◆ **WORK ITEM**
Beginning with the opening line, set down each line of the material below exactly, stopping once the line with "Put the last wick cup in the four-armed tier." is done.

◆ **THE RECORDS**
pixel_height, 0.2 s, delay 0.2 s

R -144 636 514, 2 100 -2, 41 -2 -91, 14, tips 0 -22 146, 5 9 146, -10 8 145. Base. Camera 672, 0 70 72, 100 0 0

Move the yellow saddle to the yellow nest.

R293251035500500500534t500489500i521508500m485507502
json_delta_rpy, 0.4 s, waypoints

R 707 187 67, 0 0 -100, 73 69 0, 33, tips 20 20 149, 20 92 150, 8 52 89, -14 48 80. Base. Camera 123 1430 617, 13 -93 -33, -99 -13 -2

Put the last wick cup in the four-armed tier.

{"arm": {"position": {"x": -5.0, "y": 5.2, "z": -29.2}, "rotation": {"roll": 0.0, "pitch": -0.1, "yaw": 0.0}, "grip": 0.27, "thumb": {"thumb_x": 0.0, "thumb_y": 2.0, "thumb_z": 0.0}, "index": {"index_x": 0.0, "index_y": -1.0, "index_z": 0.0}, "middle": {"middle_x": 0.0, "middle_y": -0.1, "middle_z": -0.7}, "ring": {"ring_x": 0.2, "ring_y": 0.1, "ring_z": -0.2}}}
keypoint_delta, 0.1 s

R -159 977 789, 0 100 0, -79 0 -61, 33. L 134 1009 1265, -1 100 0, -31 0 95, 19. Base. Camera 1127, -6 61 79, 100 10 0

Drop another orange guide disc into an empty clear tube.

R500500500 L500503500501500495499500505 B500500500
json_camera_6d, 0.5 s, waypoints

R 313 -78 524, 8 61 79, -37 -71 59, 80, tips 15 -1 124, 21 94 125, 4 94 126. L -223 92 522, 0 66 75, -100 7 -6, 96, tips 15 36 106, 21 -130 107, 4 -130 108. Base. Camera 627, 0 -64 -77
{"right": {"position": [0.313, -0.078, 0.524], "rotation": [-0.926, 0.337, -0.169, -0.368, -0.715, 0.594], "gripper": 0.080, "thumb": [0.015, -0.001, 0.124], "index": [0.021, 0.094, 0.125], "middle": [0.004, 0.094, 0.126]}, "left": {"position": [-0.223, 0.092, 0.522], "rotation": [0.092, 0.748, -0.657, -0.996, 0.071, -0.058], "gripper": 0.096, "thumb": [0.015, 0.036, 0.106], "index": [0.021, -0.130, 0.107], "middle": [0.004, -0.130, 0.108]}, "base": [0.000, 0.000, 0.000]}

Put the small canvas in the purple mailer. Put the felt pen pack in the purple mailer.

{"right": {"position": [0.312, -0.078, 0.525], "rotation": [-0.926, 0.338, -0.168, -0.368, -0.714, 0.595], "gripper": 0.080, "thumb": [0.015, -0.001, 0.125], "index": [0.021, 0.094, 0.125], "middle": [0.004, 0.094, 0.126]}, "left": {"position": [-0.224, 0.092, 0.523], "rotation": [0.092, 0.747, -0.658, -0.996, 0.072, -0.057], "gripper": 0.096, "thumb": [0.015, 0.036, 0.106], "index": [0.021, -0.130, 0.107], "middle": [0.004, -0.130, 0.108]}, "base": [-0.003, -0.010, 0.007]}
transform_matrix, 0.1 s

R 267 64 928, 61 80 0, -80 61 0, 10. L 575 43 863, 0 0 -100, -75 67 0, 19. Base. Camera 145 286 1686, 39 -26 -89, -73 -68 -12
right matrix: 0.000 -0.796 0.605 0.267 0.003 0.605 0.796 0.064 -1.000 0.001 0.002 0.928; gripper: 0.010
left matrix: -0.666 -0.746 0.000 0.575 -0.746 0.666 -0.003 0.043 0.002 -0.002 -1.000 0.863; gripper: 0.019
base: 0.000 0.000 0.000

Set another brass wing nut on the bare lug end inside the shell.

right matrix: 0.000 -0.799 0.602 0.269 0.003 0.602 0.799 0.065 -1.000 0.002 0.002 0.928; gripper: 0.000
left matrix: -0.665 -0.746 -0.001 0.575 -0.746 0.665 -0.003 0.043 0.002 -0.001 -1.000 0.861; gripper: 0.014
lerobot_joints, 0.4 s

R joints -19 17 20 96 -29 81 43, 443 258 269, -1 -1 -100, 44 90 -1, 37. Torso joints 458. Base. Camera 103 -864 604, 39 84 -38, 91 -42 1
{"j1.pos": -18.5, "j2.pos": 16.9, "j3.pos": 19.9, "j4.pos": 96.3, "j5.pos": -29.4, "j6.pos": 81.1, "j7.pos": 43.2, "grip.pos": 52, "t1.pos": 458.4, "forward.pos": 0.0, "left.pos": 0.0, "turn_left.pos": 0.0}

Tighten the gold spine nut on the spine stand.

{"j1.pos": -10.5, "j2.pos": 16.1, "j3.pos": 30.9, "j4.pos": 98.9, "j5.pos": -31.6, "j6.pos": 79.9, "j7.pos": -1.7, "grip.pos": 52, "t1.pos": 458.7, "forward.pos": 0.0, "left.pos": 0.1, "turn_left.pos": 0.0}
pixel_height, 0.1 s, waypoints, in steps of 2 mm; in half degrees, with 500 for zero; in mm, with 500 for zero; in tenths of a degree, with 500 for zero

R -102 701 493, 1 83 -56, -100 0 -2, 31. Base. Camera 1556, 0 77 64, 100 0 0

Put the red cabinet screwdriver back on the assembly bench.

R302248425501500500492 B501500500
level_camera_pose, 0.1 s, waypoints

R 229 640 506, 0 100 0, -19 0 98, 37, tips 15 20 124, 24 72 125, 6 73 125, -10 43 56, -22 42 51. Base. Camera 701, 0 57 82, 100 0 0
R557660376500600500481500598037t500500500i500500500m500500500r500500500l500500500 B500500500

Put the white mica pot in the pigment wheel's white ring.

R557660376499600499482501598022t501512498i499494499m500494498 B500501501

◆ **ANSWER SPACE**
pixel_height, 0.2 s, delay 0.2 s

R -144 636 514, 2 100 -2, 41 -2 -91, 14, tips 0 -22 146, 5 9 146, -10 8 145. Base. Camera 672, 0 70 72, 100 0 0

Move the yellow saddle to the yellow nest.

R293251035500500500534t500489500i521508500m485507502
json_delta_rpy, 0.4 s, waypoints

R 707 187 67, 0 0 -100, 73 69 0, 33, tips 20 20 149, 20 92 150, 8 52 89, -14 48 80. Base. Camera 123 1430 617, 13 -93 -33, -99 -13 -2

Put the last wick cup in the four-armed tier.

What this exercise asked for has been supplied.